Rise is my uniquely hand-crafted butterfly by Callen Schaub, who started the Butterfly Project after a 7-year-old girl reached out to ask if he’d create a butterfly for her father’s grave. Her dad, a collector in Germany, had previously discovered one of Callen’s roadside-created paintings – a piece that found its way to him before he passed.
The Butterfly Project is Callen’s gift to the world: anyone can claim a butterfly – no cost, even free shipping – under one condition: you have to give your butterfly a name and share a little backstory. Feel free to check it out, and find one of your own too:
https://butterflyprojectphasethree.com/
When my brother told me about the Butterfly Project, I immediately claimed one of the available butterflies and named it Rise (naturally while I was in the crux of my obsession with the Artemis II moon mission, so partially inspired by the astronauts’ space plushie).
When the butterfly made it into my mailbox, I was immediately met with a smile. Something about it also indirectly makes me feel closer to my brother, who’s 4,000 miles away most days.
While I’m still figuring out the perfect placement for Rise around my apartment, getting Rise mirrored and permanently stamped on me felt right. It took nearly two hours to find the perfect placement on my arm, but we got there (my go-to tattoo artist Clover is the best).
So everyone, meet Rise, and read about what Rise means to me:
The butterfly makes me think about rising, but not in a big, dramatic way. More in the quiet, ongoing way we keep coming back to ourselves.
I’ve been stuck on this idea of “moon joy” from the Artemis II, how something so complex and historic was carried with so much lightness and curiosity.
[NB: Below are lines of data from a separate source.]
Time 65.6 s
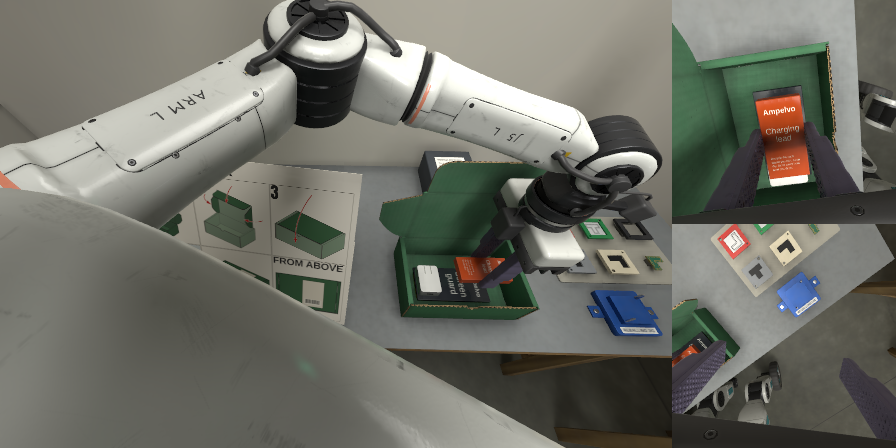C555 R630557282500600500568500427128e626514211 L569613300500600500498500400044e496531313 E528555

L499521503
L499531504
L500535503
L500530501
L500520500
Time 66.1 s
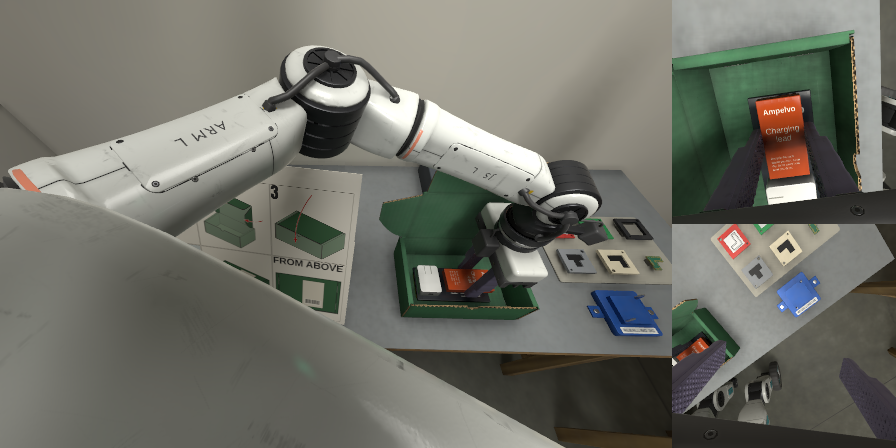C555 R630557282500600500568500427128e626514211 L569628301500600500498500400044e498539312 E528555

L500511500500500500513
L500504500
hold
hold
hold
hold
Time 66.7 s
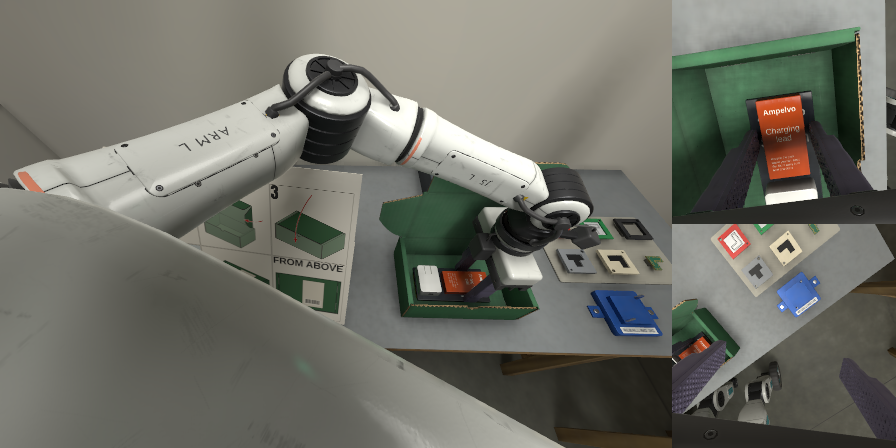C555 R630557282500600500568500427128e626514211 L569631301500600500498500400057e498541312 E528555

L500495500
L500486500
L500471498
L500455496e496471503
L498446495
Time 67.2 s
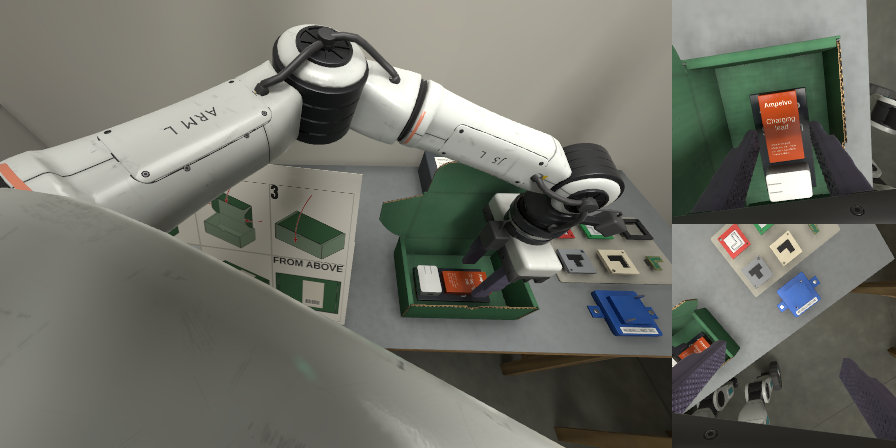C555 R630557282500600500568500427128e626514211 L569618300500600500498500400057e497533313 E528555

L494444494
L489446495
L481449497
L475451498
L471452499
It reminded me that even when things are hard, they don’t always have to feel heavy all the time.
I think about that in my own life: navigating a bipolar diagnosis, figuring out how to exist more fully in my queerness, moving through heartbreak. None of that is unique, and I actually find comfort in that. We’re all kind of in it, in different ways.
So this butterfly isn’t just about transformation to me; it’s about staying in motion. Even when things feel small or messy or not that serious, you’re still becoming something.
And maybe the point isn’t to force meaning onto it all, but to meet it with a little more curiosity… and a little more lightness when we can.